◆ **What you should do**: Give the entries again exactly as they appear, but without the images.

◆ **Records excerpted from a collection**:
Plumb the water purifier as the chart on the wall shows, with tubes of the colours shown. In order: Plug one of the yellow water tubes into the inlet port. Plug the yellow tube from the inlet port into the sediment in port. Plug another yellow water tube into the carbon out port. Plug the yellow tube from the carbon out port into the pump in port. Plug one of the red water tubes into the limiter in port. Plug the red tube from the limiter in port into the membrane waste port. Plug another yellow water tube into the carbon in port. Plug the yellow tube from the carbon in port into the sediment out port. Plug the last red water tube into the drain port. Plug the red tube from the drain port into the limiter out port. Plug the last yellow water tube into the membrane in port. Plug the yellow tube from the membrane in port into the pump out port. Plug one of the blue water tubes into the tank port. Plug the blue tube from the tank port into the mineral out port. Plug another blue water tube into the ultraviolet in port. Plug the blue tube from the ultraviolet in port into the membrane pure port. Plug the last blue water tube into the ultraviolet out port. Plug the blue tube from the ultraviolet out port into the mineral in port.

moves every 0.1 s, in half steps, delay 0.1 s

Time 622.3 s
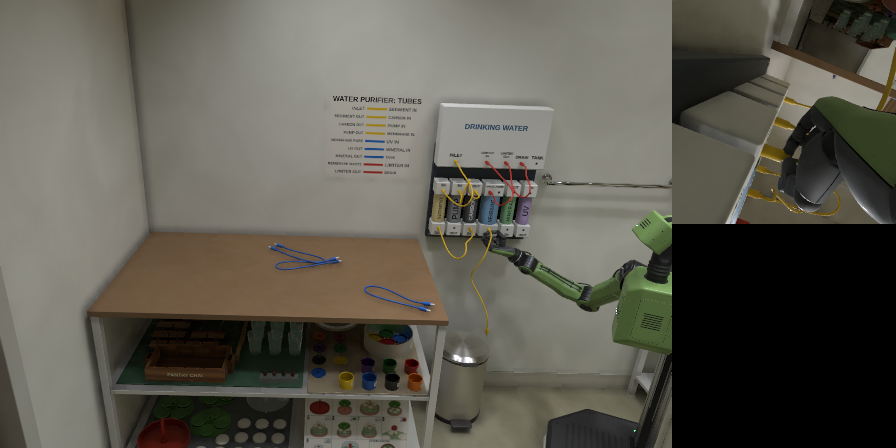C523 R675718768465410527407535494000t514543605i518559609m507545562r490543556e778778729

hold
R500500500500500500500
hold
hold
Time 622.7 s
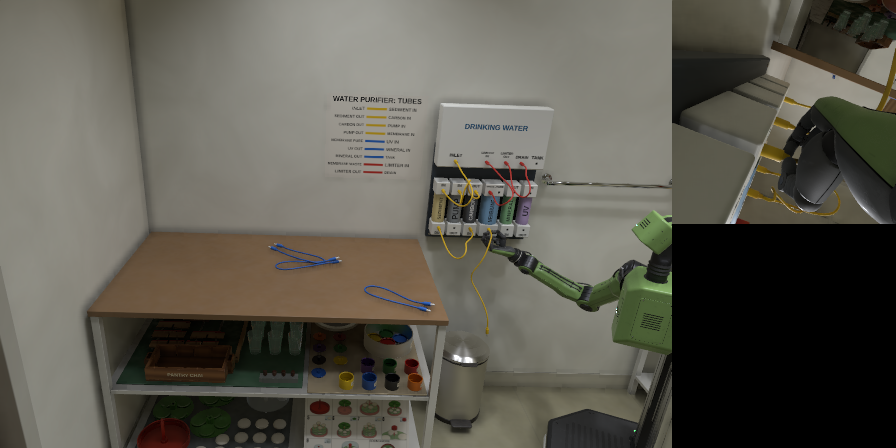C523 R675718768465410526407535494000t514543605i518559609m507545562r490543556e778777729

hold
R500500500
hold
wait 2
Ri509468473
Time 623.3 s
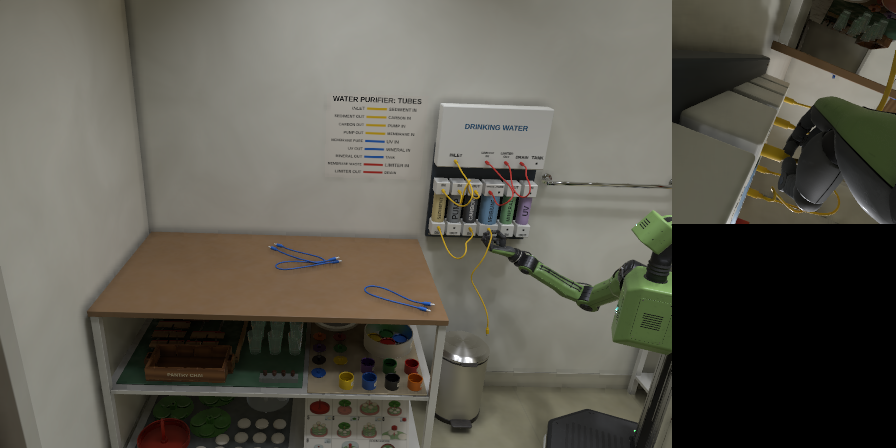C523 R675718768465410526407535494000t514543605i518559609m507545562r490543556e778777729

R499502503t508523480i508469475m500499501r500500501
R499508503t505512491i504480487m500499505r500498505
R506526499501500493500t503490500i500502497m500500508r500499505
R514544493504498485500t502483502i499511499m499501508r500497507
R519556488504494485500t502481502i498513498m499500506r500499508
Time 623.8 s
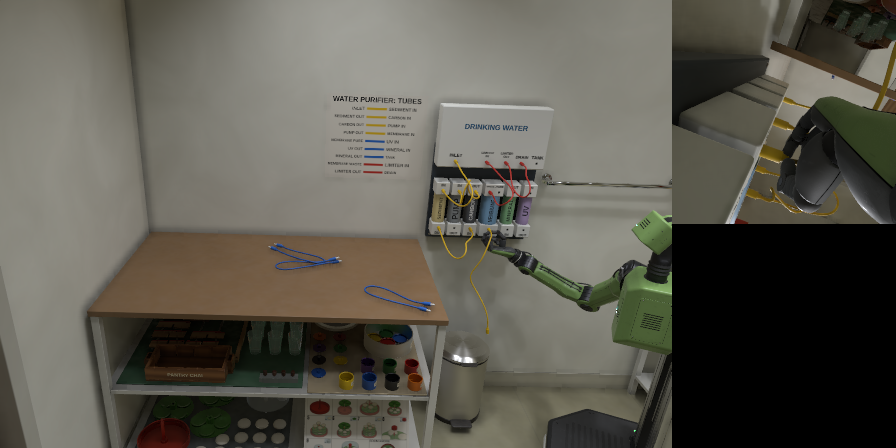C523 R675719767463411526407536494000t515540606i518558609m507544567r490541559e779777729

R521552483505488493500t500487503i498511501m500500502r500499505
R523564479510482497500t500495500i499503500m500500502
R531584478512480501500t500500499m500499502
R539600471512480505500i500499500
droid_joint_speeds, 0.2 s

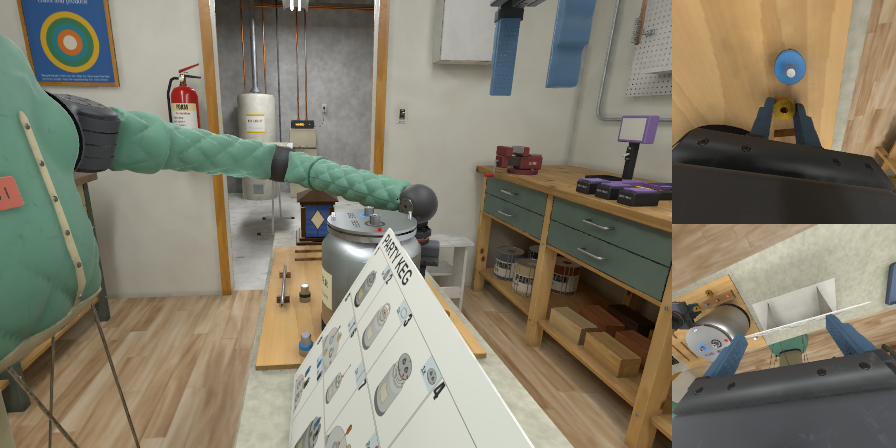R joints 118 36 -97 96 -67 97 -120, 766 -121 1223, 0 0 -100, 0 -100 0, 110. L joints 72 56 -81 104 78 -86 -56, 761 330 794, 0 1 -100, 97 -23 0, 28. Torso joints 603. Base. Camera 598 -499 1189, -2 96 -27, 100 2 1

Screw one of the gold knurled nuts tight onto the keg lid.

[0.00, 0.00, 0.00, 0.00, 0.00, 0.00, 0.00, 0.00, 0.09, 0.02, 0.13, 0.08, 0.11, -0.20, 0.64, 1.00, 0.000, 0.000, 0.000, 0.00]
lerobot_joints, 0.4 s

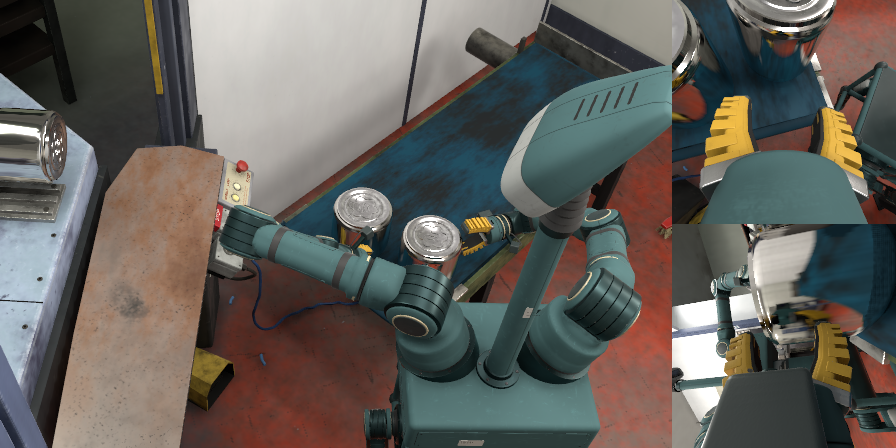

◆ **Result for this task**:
Plumb the water purifier as the chart on the wall shows, with tubes of the colours shown. In order: Plug one of the yellow water tubes into the inlet port. Plug the yellow tube from the inlet port into the sediment in port. Plug another yellow water tube into the carbon out port. Plug the yellow tube from the carbon out port into the pump in port. Plug one of the red water tubes into the limiter in port. Plug the red tube from the limiter in port into the membrane waste port. Plug another yellow water tube into the carbon in port. Plug the yellow tube from the carbon in port into the sediment out port. Plug the last red water tube into the drain port. Plug the red tube from the drain port into the limiter out port. Plug the last yellow water tube into the membrane in port. Plug the yellow tube from the membrane in port into the pump out port. Plug one of the blue water tubes into the tank port. Plug the blue tube from the tank port into the mineral out port. Plug another blue water tube into the ultraviolet in port. Plug the blue tube from the ultraviolet in port into the membrane pure port. Plug the last blue water tube into the ultraviolet out port. Plug the blue tube from the ultraviolet out port into the mineral in port.

moves every 0.1 s, in half steps, delay 0.1 s

Time 622.3 s
C523 R675718768465410527407535494000t514543605i518559609m507545562r490543556e778778729

hold
R500500500500500500500
hold
hold
Time 622.7 s
C523 R675718768465410526407535494000t514543605i518559609m507545562r490543556e778777729

hold
R500500500
hold
wait 2
Ri509468473
Time 623.3 s
C523 R675718768465410526407535494000t514543605i518559609m507545562r490543556e778777729

R499502503t508523480i508469475m500499501r500500501
R499508503t505512491i504480487m500499505r500498505
R506526499501500493500t503490500i500502497m500500508r500499505
R514544493504498485500t502483502i499511499m499501508r500497507
R519556488504494485500t502481502i498513498m499500506r500499508
Time 623.8 s
C523 R675719767463411526407536494000t515540606i518558609m507544567r490541559e779777729

R521552483505488493500t500487503i498511501m500500502r500499505
R523564479510482497500t500495500i499503500m500500502
R531584478512480501500t500500499m500499502
R539600471512480505500i500499500
droid_joint_speeds, 0.2 s

R joints 118 36 -97 96 -67 97 -120, 766 -121 1223, 0 0 -100, 0 -100 0, 110. L joints 72 56 -81 104 78 -86 -56, 761 330 794, 0 1 -100, 97 -23 0, 28. Torso joints 603. Base. Camera 598 -499 1189, -2 96 -27, 100 2 1

Screw one of the gold knurled nuts tight onto the keg lid.

[0.00, 0.00, 0.00, 0.00, 0.00, 0.00, 0.00, 0.00, 0.09, 0.02, 0.13, 0.08, 0.11, -0.20, 0.64, 1.00, 0.000, 0.000, 0.000, 0.00]
lerobot_joints, 0.4 s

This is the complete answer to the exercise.